I think he mentioned that what he is doing in that section is called "integrate out" high energy fluctuations (fields.)

The goal here is---to study excitations around (classical) ground state (with AZee's notations $\phi=\sqrt{\rho}e^{i\theta}$), $$ \phi_0=\sqrt{\rho_0}e^{i\theta_0}, $$ where $\phi_0$ and $\theta_0$ correspond to the ground state.

Comments:

  1. Note that this classical ground state is asymmetric because it dose not obey the same symmetry, $U(1)$ of the Lagrangian.

  2. If one write down a self-consistent bosonic theoy in a not hand-wavy way, he will find that tuning the chemical potential (which is correspond to $\rho$ in above) can obtain the transition between different phases. And for the same reason, for some range of chemical potential, one can have symmetry-breaking phase---superfluid phase in our case. Otherwise, one would get a trivial phase with symmetric ground state with no degeneracy.

Based my own experience of using AZee's book as textbook in QFT course, I prefer to derive everything in detail, independently, with my notations. Thus I'll slight change notations from here.

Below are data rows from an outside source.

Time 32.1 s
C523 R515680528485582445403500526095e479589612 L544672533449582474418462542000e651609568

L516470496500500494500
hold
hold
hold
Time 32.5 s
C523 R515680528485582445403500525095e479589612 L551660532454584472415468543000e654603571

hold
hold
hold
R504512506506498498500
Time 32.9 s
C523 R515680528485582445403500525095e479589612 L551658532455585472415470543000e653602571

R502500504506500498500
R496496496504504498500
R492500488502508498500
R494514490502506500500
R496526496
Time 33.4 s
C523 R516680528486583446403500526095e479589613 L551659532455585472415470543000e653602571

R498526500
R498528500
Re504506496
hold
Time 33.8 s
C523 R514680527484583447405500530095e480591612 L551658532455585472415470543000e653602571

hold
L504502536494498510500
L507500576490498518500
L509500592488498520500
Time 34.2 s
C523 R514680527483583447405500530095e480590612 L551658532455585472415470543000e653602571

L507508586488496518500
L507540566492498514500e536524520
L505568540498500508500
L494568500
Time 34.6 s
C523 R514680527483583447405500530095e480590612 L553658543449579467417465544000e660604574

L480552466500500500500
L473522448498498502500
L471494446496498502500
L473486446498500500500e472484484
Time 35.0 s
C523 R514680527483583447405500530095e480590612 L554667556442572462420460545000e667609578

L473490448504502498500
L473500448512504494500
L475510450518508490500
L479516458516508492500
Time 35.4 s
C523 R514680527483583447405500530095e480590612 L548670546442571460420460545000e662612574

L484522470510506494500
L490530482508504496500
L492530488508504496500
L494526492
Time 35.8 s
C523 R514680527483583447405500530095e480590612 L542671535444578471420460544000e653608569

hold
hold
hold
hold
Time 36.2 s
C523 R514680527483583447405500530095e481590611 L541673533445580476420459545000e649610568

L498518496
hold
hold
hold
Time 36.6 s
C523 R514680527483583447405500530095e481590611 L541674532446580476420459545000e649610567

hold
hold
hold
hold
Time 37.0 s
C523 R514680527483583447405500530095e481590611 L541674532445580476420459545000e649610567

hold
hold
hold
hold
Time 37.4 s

To be more quantitative, we will apply the language of Lagrangian for non-relativistic non-interacting bosons: $$ \mathcal{L}=i \Phi(x)^\dagger\dot{\Phi}(x)-\frac{1}{2m}\nabla\Phi(x)^\dagger\nabla\Phi(x)+\mu\Phi(x)^\dagger\Phi(x), $$ where $\mu=ng$ is the chemical potential and $n$ is the particle density of the ground state. We can further include interaction term which triggers the symmetry breaking $$ \mathcal{L}=i \Phi(x)^\dagger\dot{\Phi}(x)-\frac{1}{2m}\nabla\Phi(x)^\dagger\nabla\Phi(x)+\mu\Phi(x)^\dagger\Phi(x)-\frac{g}{2}\big(\Psi(x)^\dagger\Phi(x)\big)^2\nonumber\\ =i\Phi(x)^\dagger\dot{\Phi}(x)-\frac{1}{2m}\nabla\Phi(x)^\dagger\nabla\Phi(x)-\frac{g}{2}\big(n-\Phi(x)^\dagger\Phi(x)\big)^2+\text{constant}. $$ To see the Goldstone modes, we can use polar coordinates to decoupled the amplitude and phase fields, $$\Phi(x)\equiv\sqrt{\rho(x)} e^{i\theta(x)}$$. Then we have $$ \mathcal{L}=\frac{i}{2}\dot{\rho}-\rho\dot{\theta}-\frac{1}{2m}\big[\frac{1}{4\rho}(\nabla\rho)^2+\rho(\nabla\theta)^2\big]-\frac{g}{2}(n-\rho)^2, $$ where $\frac{i}{2}\dot{\rho}$ can be ignored since it's total derivative. In order to find the minimum of this Lagrangian, we can take derivative with respect to $\rho$, set it to zero and get $\rho_{min}=0$ as minimum This vacuum value has degeneracy under global $U(1)$ symmetry which will be broken if we pick out a particular vacuum---$\theta_0$. Fixing the phase of the ground state as $\theta_0$ is the same at every point in space and can take any value.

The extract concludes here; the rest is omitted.